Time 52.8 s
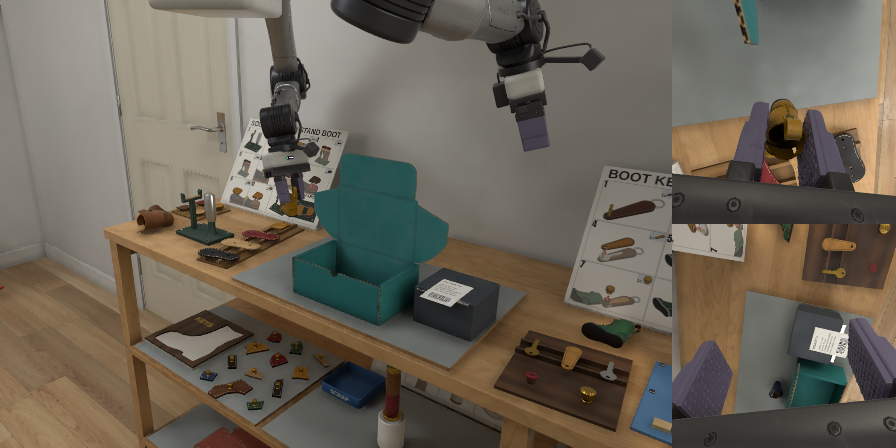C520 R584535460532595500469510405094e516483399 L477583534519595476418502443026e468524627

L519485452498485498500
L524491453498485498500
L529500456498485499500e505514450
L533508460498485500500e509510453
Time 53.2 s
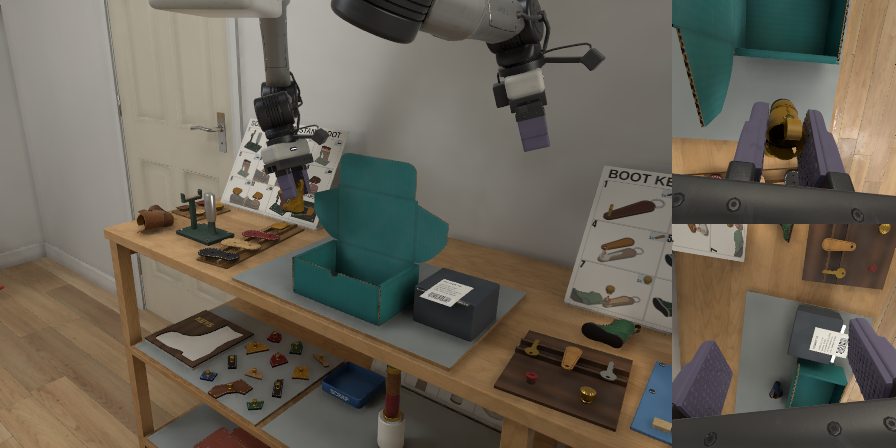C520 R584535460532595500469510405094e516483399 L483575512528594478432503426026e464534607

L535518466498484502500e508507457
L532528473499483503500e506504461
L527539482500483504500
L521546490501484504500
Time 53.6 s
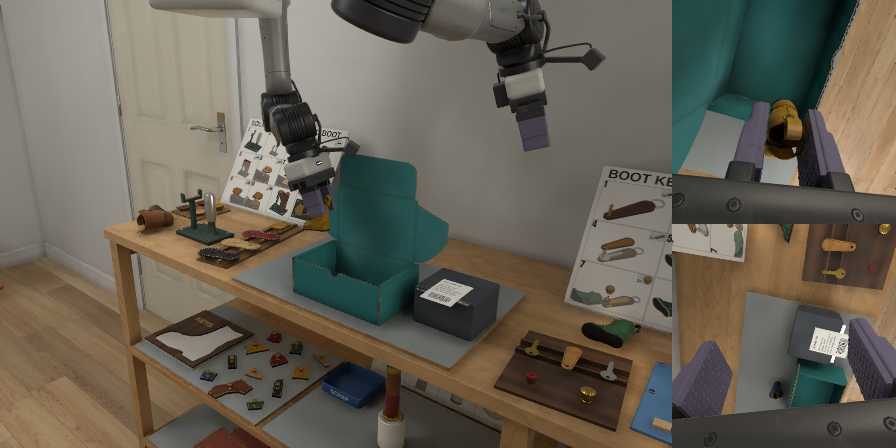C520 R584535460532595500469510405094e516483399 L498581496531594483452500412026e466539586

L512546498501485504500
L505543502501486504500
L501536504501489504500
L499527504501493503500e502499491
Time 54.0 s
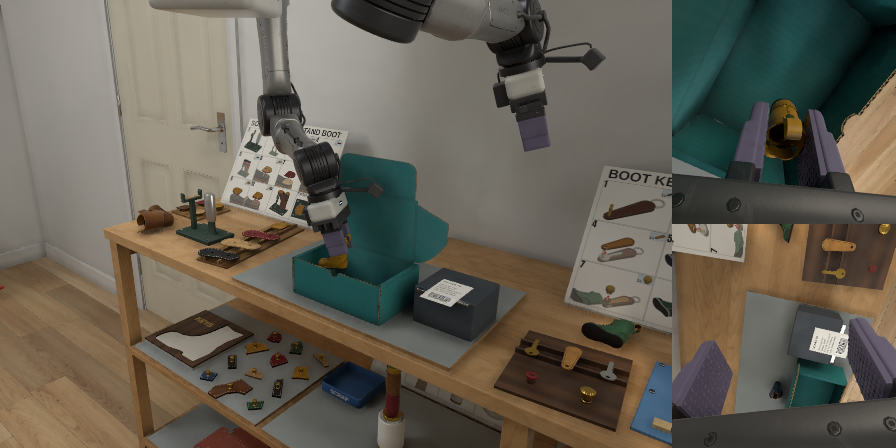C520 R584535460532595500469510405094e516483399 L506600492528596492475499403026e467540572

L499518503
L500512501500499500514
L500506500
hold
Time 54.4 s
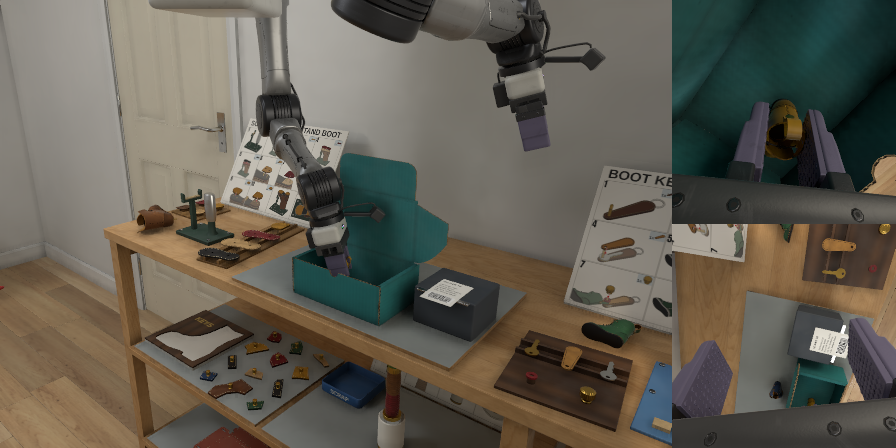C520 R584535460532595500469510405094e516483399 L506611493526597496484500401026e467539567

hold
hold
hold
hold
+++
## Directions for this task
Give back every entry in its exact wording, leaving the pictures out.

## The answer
Time 52.8 s
C520 R584535460532595500469510405094e516483399 L477583534519595476418502443026e468524627

L519485452498485498500
L524491453498485498500
L529500456498485499500e505514450
L533508460498485500500e509510453
Time 53.2 s
C520 R584535460532595500469510405094e516483399 L483575512528594478432503426026e464534607

L535518466498484502500e508507457
L532528473499483503500e506504461
L527539482500483504500
L521546490501484504500
Time 53.6 s
C520 R584535460532595500469510405094e516483399 L498581496531594483452500412026e466539586

L512546498501485504500
L505543502501486504500
L501536504501489504500
L499527504501493503500e502499491
Time 54.0 s
C520 R584535460532595500469510405094e516483399 L506600492528596492475499403026e467540572

L499518503
L500512501500499500514
L500506500
hold
Time 54.4 s
C520 R584535460532595500469510405094e516483399 L506611493526597496484500401026e467539567

hold
hold
hold
hold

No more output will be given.